Hamilton Turner is a PhD student at Virginia Tech University in Blacksburg, Virginia. His research interests are mobile and ubiquitous computing, cloud computing, and security. He is the leader of the ATAACK project, which enables large-scale simulation of mobile phone software on a distributed cloud ecosystem. He plans to obtain his PhD by Fall 2014 and continue towards becoming a faculty member.

**Brian Dougherty** holds a PhD in computer science from Vanderbilt University. Brian's research focuses on hardware/software co-design, heuristic constraintbased deployment algorithms, and design space exploration. He is the co-leader of the ASCENT project, a tool for analyzing hardware/software co- design solution spaces. Brian is also a developer for the Generic Eclipse Modeling System (GEMS). He received his BS in computer science from Centre College, Danville, KY in 2007.

Jules White is an assistant professor of computer science at Vanderbilt University. He received his BA in computer science from Brown University, his MS and PhD from Vanderbilt University. His research focuses on cyber-physical systems as well as deployment and configuration optimization, mobile computing, model-driven engineering, distributed systems and cloud computing, and autonomic computing. In conjunction with Siemens AG, Lockheed Martin, IBM and others, he has developed scalable constraint and heuristic techniques for software deployment and configuration.
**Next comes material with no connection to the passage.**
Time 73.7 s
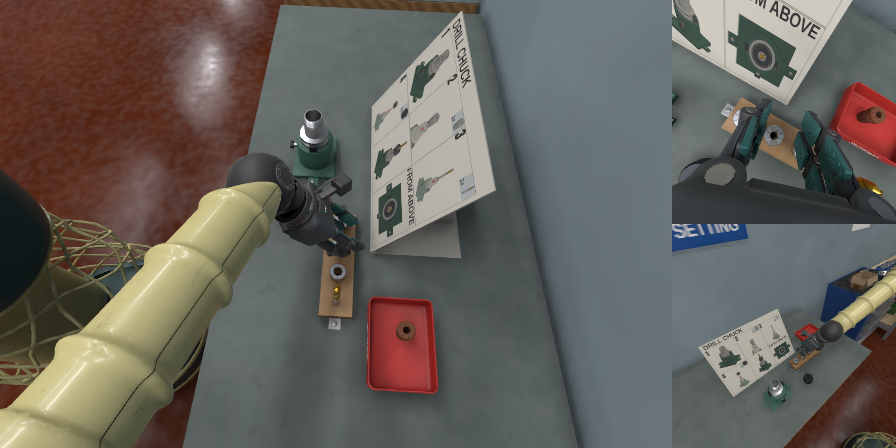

He is the Project-Lead of the Eclipse Foundation's Generic Eclipse Modelling System (GEMS; http://www.eclipse.org/gmt/gems).
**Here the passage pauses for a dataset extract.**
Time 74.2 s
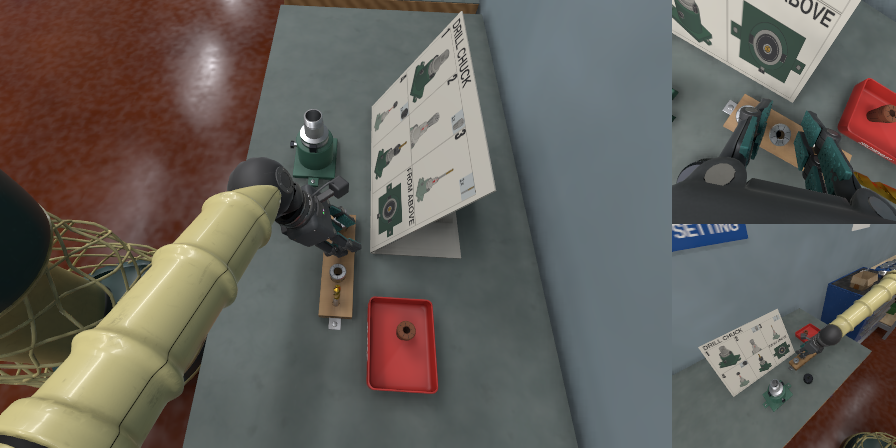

**Russell B. Kegley** holds the position of Lockheed Martin Fellow in Lockheed Martin Aeronautics Company. He has worked in operating systems development and real-time computing since 1978, beginning with kernel development for mainframe computers and continuing into more diverse platforms as they have evolved. Since joining Lockheed Martin in 1986, he has worked on a long series of avionics architecture thrusts, including leading the first application development on the Carnegie-Mellon real time distributed Alpha operating system. His other experiences at Lockheed Martin include development of schedulability analysis frameworks for the F-22 and F-35 fighter programs, internal consulting in advanced design techniques, and leading multiple IRAD efforts investigating schedulability tools, middleware architectures, and cache contention reduction. He provides leadership and technical support to multiple Lockheed Martin-funded university and government agency research efforts.

Jonathan D. Preston is a technology program manager within the Advanced Development Programs branch of Lockheed Martin Aeronautics Company. Throughout his career, he has managed several government-funded technology programs that have transferred technologies to major weapon system programs. Preston earned a bachelor's degree in electrical engineering from the Pennsylvania State University and a master's degree in computer science engineering from the University of Texas at Arlington.
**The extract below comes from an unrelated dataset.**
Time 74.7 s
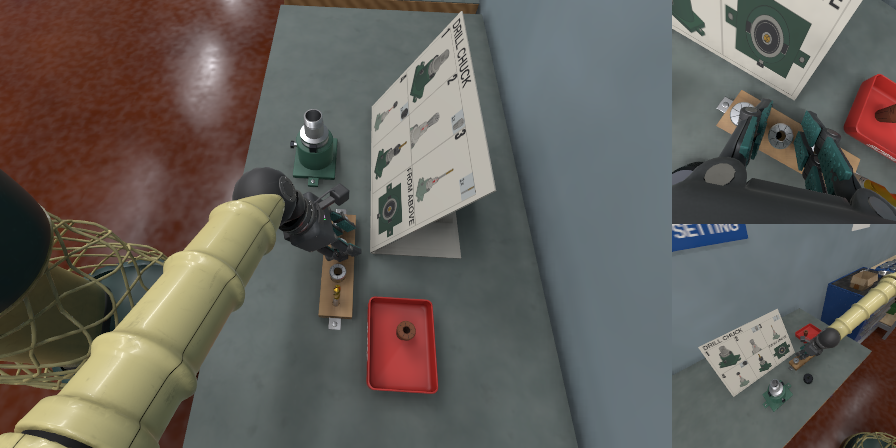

**Douglas C. Schmidt** is a full professor in the Electrical Engineering and Computer Science Department and associate chair of the Computer Science and Engineering program at Vanderbilt University, Nashville, TN. During the past two decades he has led pioneering research on patterns, optimization techniques and empirical analyses of object-oriented and component-based frameworks and model-driven development tools that facilitate the development of middleware and applications for distributed real-time and embedded (DRE) systems. He is an expert on DRE computing patterns and middleware frameworks and has published over 450 technical papers and nine books that cover a range of topics including highperformance communication software systems, parallel processing for high-speed networking protocols, quality-of-service (QoS)-enabled distributed object computing, object-oriented patterns for concurrent and distributed systems model-driven development tools. He received his PhD in Computer Science from the University of California, Irvine in 1994 (URL: www.dre.vanderbilt.edu/ schmidt).

Aniruddha Gokhale is an associate professor of computer science and engineering in the Department of Electrical Engineering and Computer Science at Vanderbilt University. His research expertise includes model-driven engineering and QoS-enablers for middleware solutions for distributed real-time and embedded systems.